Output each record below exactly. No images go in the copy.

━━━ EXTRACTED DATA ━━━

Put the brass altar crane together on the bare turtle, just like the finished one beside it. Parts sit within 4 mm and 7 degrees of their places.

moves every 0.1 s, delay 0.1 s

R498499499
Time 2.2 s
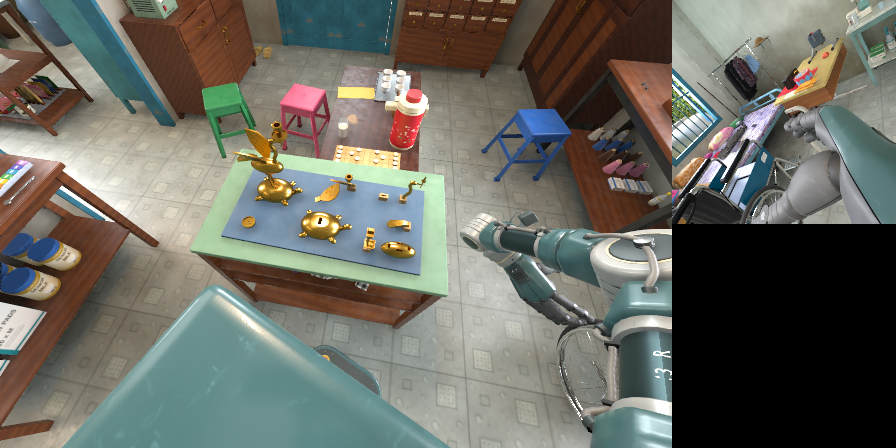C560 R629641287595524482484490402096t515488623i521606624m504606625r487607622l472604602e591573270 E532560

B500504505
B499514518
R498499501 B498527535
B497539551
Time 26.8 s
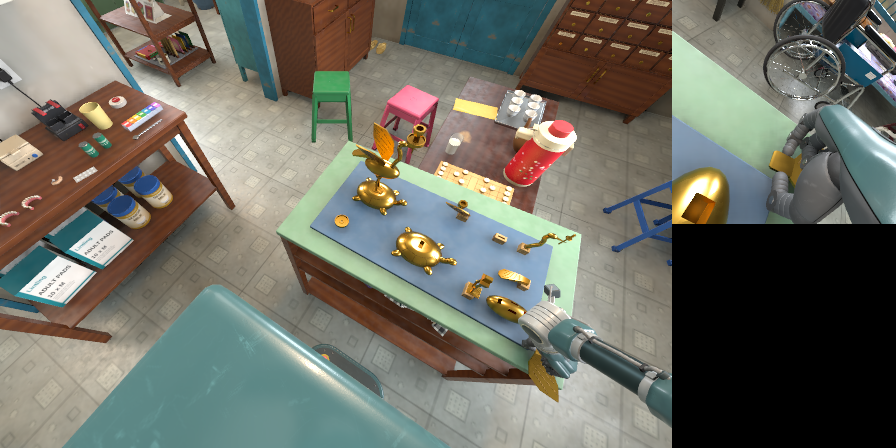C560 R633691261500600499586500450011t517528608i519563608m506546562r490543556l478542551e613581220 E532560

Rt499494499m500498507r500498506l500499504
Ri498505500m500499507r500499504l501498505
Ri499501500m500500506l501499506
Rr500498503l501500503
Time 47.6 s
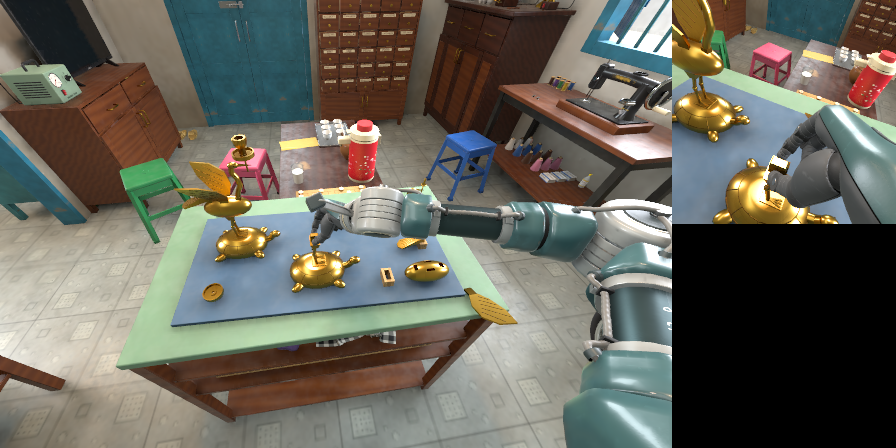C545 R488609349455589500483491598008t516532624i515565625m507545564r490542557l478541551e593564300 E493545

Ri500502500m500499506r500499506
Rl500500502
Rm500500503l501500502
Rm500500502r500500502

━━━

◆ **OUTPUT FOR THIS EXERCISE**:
Put the brass altar crane together on the bare turtle, just like the finished one beside it. Parts sit within 4 mm and 7 degrees of their places.

moves every 0.1 s, delay 0.1 s

R498499499
Time 2.2 s
C560 R629641287595524482484490402096t515488623i521606624m504606625r487607622l472604602e591573270 E532560

B500504505
B499514518
R498499501 B498527535
B497539551
Time 26.8 s
C560 R633691261500600499586500450011t517528608i519563608m506546562r490543556l478542551e613581220 E532560

Rt499494499m500498507r500498506l500499504
Ri498505500m500499507r500499504l501498505
Ri499501500m500500506l501499506
Rr500498503l501500503
Time 47.6 s
C545 R488609349455589500483491598008t516532624i515565625m507545564r490542557l478541551e593564300 E493545

Ri500502500m500499506r500499506
Rl500500502
Rm500500503l501500502
Rm500500502r500500502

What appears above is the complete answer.